2) The parts for these are still most likely made in china. And why would I spend more for something that is not put together? I can sell you a car for $5000, or I could sell you all the parts you need to make the car for $6500. Which would you like?
3) I agree with you that choices are important. In this case, the choice they have made for how much to sell it for will determine whether their product is commercially successful. Based on my experience with speaker building, these cost too much and offer too little. If you want something that sounds the same and costs under $100, try this: http://www.zaphaudio.com/audio-speaker18.html
4) Nice jump to conclusions mat reference.
Phil_B @ Nov 19th 2007 12:09AM
Cost aside - did anyone notice the lack of a tweeter and crossover? This is apparently a full-range driver and these have a bit of a cult following.

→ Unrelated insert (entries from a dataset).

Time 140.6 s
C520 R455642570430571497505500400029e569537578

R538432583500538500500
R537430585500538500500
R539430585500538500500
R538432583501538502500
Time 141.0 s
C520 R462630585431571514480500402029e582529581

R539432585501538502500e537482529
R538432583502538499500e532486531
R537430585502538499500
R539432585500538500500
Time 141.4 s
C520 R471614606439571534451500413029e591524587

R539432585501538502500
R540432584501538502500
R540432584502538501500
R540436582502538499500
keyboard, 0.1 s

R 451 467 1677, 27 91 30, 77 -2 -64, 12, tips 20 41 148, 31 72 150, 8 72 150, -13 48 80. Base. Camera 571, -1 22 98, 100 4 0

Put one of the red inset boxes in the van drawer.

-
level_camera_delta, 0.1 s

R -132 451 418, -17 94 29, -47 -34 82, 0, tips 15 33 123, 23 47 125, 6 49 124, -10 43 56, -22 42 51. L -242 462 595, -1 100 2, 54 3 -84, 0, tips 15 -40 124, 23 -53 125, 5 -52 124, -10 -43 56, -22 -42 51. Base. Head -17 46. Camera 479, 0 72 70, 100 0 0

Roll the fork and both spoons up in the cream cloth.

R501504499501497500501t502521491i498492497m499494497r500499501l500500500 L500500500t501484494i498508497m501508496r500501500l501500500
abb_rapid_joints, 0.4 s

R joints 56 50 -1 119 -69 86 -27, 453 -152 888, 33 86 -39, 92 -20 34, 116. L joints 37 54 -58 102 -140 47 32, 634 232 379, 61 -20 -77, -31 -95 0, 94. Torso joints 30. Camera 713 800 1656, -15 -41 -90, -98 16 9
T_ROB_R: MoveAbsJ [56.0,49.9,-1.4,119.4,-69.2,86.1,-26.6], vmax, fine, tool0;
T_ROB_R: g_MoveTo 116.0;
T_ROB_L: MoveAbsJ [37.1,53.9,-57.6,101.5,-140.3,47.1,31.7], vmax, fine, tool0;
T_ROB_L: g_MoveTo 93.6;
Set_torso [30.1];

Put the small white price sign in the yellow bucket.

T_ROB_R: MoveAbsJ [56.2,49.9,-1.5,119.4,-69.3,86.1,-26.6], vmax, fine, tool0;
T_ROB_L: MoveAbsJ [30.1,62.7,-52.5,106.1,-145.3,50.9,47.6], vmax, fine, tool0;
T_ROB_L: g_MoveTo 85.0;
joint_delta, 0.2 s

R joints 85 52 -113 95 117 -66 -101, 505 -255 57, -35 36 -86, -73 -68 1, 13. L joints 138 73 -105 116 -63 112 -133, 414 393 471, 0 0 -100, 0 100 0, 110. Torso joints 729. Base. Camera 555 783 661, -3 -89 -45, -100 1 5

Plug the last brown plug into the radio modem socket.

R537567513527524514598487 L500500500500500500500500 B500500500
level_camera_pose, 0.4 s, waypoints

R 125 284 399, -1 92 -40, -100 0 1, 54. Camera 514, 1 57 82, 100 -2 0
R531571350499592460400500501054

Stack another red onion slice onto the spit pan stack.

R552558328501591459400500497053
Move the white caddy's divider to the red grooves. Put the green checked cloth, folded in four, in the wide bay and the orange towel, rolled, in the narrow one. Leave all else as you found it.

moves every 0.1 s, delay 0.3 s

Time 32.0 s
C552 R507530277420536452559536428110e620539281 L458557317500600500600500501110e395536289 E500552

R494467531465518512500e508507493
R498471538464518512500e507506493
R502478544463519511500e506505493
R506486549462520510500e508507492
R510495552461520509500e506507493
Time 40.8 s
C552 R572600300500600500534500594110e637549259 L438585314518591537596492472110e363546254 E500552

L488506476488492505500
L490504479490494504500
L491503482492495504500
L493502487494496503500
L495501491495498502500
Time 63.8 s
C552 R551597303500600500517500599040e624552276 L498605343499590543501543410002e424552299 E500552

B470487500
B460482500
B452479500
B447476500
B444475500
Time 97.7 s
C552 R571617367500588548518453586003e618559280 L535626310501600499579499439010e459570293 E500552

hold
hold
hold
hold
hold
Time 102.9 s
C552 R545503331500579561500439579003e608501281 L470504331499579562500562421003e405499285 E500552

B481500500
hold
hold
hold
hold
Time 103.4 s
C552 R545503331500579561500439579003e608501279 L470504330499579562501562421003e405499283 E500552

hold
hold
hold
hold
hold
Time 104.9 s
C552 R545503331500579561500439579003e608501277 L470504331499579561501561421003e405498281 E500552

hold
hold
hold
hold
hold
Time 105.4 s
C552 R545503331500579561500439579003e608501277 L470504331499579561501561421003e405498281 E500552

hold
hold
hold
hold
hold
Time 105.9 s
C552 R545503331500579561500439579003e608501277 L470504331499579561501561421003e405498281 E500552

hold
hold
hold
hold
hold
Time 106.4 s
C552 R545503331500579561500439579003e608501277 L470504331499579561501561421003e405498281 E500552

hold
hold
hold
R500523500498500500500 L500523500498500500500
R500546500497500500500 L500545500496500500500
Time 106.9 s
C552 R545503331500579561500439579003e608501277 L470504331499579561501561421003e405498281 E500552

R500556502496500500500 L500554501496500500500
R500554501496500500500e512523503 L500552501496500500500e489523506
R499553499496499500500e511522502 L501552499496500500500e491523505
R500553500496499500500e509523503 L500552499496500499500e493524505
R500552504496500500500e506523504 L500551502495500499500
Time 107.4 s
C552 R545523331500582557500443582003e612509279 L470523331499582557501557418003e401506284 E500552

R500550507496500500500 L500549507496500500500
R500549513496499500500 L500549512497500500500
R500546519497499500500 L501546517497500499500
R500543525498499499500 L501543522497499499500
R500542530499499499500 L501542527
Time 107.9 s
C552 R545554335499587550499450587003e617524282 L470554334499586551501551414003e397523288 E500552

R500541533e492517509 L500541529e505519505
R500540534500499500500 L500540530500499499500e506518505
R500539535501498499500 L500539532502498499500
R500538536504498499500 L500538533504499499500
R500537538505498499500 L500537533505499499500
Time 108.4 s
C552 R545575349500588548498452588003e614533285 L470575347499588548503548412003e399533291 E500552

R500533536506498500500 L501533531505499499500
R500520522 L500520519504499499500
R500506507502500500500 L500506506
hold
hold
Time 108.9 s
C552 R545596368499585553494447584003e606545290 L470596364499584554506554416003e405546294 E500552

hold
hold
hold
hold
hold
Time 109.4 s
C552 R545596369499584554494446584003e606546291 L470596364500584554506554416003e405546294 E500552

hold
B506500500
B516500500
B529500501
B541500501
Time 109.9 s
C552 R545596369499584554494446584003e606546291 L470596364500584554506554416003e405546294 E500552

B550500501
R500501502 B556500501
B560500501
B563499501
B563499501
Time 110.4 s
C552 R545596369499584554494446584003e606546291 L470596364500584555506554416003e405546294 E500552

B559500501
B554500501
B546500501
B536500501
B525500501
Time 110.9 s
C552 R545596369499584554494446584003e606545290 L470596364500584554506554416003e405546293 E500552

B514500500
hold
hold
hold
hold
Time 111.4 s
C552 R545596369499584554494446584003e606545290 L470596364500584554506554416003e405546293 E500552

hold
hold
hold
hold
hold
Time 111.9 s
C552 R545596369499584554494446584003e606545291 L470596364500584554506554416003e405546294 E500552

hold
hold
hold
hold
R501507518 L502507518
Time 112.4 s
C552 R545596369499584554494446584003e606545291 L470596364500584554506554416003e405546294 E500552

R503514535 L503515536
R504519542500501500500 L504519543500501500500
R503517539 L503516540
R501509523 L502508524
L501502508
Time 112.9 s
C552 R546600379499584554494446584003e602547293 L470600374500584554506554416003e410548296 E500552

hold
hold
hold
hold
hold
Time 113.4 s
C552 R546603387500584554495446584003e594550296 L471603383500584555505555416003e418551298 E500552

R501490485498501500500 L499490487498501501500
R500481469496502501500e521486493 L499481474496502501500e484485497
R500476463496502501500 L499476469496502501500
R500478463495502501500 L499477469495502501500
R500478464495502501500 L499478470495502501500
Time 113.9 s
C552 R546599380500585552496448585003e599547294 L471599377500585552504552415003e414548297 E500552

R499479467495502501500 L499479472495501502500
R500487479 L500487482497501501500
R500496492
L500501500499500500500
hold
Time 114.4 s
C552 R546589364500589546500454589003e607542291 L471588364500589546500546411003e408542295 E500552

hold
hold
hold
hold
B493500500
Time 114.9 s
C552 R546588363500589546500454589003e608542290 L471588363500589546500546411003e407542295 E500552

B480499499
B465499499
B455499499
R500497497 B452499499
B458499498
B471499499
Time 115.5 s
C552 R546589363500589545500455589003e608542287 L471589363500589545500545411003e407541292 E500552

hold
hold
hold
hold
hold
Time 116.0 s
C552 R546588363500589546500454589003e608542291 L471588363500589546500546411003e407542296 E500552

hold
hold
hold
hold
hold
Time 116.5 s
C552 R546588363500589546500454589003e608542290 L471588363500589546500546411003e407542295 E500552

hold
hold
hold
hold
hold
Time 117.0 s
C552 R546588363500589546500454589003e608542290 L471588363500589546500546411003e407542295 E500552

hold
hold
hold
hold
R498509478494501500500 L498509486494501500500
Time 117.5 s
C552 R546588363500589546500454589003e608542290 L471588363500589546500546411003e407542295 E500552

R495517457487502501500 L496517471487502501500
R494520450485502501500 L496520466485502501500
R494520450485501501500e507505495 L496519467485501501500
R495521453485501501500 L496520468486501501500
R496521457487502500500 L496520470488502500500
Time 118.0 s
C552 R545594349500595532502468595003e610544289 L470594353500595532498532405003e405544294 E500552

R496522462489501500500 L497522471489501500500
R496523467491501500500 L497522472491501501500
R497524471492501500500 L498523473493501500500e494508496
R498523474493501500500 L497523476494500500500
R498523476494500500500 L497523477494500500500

http://fullrangedriver.com/
jamesrdoe @ Nov 19th 2007 5:27PM
Yeah what Phil_B said. In Japan building your own speakers is a popular thing. Also these are single drivers. There is a large number of people who prefer small single driver systems because of the lack of crossover. A crossover can often create breaks in the frequency band and it also has the problem of the highs and mids being spread out rather than coming from the exact same location. These aren't your typical rock, rap, or techno speakers. These are speakers that will excel at acoustic instruments and music such as classical, or jazz. I've got a couple 4" drivers similar to these (no wood cone) but I haven't finished the boxes yet. They do have a completely different sound to regular speakers so clear and lifelike. The small size is typical for Japan.
etane @ Dec 2nd 2007 1:59PM
At 81 db sensitivity, this isn't exactly going to win over the single driver speaker crowd.